Son Peygamber sevilmeden Allah sevgisine ulaşılamaz. Yüce Allah, sevgisine ulaşabilmeyi ancak Resulüne uyma şartına bağlamıştır. Cenab’ı Hak’kın aynası ve canlı Kur’an olan Elçisi’nde çok güzel örnekler bulunmaktadır. Ahzab 33/21 : «And olsun, Allah’ın Resulü’nde sizin için Allah’ı ve Ahiret Günü’nü arzu edenlerle Allah’ı çok ananlara güzel bir örnek vardır.» İmanı en derin olan, Hz. Resul’ü de en iyi taklit edendir.
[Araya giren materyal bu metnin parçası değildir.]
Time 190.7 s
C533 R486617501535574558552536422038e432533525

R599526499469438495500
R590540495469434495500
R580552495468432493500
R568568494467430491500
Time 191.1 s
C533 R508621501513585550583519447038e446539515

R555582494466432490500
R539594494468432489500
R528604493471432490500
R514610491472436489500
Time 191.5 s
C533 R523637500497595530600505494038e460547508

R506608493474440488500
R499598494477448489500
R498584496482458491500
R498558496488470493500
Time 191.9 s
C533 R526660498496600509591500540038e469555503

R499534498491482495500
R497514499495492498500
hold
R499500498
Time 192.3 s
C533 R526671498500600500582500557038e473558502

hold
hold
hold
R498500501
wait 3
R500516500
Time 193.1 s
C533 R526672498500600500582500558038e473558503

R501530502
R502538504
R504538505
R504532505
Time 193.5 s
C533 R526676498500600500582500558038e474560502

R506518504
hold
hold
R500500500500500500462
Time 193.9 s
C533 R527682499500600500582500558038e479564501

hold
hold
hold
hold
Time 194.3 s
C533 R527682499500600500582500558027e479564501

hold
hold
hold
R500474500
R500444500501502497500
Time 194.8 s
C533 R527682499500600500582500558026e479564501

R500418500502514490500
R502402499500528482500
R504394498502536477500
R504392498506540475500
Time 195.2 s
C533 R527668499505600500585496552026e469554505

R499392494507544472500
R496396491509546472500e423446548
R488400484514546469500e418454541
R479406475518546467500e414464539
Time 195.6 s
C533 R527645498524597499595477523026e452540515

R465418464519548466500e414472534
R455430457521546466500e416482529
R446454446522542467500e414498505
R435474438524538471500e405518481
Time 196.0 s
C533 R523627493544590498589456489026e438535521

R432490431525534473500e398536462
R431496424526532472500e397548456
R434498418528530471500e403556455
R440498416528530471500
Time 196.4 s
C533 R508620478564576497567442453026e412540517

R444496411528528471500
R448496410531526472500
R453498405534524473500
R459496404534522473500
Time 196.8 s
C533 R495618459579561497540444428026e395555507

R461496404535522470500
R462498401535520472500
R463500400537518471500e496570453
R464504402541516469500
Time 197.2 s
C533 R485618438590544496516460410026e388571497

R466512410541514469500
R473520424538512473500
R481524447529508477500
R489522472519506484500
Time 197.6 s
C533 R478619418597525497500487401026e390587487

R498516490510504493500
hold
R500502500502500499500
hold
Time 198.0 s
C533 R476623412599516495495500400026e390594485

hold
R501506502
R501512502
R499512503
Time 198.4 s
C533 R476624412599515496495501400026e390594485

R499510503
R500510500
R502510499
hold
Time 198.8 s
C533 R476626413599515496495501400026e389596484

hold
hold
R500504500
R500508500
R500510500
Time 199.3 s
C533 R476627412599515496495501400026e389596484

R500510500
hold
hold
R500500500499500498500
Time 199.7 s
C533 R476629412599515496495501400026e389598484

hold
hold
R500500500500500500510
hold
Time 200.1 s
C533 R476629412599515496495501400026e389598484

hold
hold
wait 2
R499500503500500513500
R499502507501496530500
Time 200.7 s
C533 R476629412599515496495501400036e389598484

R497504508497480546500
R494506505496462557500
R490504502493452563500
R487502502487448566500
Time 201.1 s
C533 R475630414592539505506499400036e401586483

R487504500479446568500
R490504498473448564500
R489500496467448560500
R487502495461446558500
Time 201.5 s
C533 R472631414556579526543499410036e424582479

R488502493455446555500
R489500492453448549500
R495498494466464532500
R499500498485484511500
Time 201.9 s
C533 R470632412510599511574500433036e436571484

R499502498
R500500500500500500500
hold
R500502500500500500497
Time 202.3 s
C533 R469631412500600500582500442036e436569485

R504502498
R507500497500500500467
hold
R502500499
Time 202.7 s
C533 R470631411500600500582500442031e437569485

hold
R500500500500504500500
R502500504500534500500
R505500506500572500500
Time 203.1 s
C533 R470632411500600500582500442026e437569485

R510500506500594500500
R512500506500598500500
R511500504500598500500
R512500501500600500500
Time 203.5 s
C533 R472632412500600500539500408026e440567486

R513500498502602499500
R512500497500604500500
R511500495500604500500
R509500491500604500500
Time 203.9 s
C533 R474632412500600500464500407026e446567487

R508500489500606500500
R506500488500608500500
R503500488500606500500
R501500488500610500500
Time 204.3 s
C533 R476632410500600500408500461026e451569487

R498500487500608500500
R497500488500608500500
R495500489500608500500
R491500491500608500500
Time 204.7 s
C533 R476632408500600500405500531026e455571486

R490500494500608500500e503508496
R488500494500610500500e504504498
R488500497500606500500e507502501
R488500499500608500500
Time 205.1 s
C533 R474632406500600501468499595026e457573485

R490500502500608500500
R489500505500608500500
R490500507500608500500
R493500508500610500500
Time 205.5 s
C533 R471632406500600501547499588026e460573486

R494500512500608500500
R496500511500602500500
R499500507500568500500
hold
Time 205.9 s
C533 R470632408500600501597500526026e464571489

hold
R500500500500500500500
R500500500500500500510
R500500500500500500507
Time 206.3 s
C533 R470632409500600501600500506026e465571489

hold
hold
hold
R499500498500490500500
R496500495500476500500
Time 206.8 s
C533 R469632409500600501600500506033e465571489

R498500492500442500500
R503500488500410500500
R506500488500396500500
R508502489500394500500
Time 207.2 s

Kul, ancak kemale erişte Peygamber sevgisinin zirvesine ulaşır. Allah’ı sevmek, en mükemmel görüntüsünü sevmek ve uymakla mümkündür. Ali İmran 3/31 : «Resulüm de ki : Eğer Allah’ı seviyorsanız bana (Hz. Muhammed’e) uyun ki, Allah da sizi sevsin ve günahlarınızı bağışlasın…»

İman da kemale erişmeden Allah sevgisine ulaşılamaz. Allah sevgisi, Yaratıcı ile kul arasında bir duvar gibi duran nefs perdesinin kalkması ile mümkün olur. Nefsin kötü sıfatlarını terk ederek ilâhi sıfatlara bürünmesi sabır ve gayret gerektirir ki, bu da ancak takva yaşamı ile gerçekleşir. Dünyanın geçici nimetlerinin çekiciliğinden yavaş yavaş kurtulan nefs; ilâhi özelliklere yani sevgi, infak, namaz, tövbe, sabır, muhsin olma, ahde vefa, ilim gibi ilâhi sıfatlara bürünür. Yaratıcı Kudret’e duyulan güvenin ve sevginin esas olduğu, yaratılanlara beslenen duyguların ancak basamak teşkil etiğinin bilincine erişilir..Bir kutsal hadiste şöyle buyruluştur : «Ben mekanlara, evrenlere sığmam ancak mü’min kulumun kalbine sığarım.» Kulun kalbinde kor ateşi gibi yanan Allah sevgisinin gücü nisbetinde nefsin kötü sıfatları da erimeye başlar, küçülerek de kaybolur. Hz. Peygamber’imizin, “Ölmeden evvel ölün.” Sözünün sırrına; nefsin kötü sıfatlarının kaybolmasıyla ve İlâhi Sıfatların kazanılmasıyla erişilir. Yüce Yaratıcı’nın dilemesiyle Allah sevgisine kavuşan kul, Dünya planındaki makamların en yücesine yükselmiştir. Fecr 89/27-30 : «Ey huzura kavuşmuş can! Dön Rab’bine, hoşnut edici ve hoşnut edilmiş olarak. Gir kullarımın arasına, gir cennetime.»

Sevgili Gençler! Bizleri anne-baba, eş ve evlattan da daha çok düşünen, koruyan, seven ve yaratan bir KUDRET vardır: YÜCE ALLAH. En büyük sıkıntılarımızda, ancak O’na sığınırız. Bize verdiği Kur’an’ı Kerim’i çok iyi anlamalı ve uygulamalıyız ki Dünya da mutlu bir hayat ile ahirette de cenneti hak edebilelim.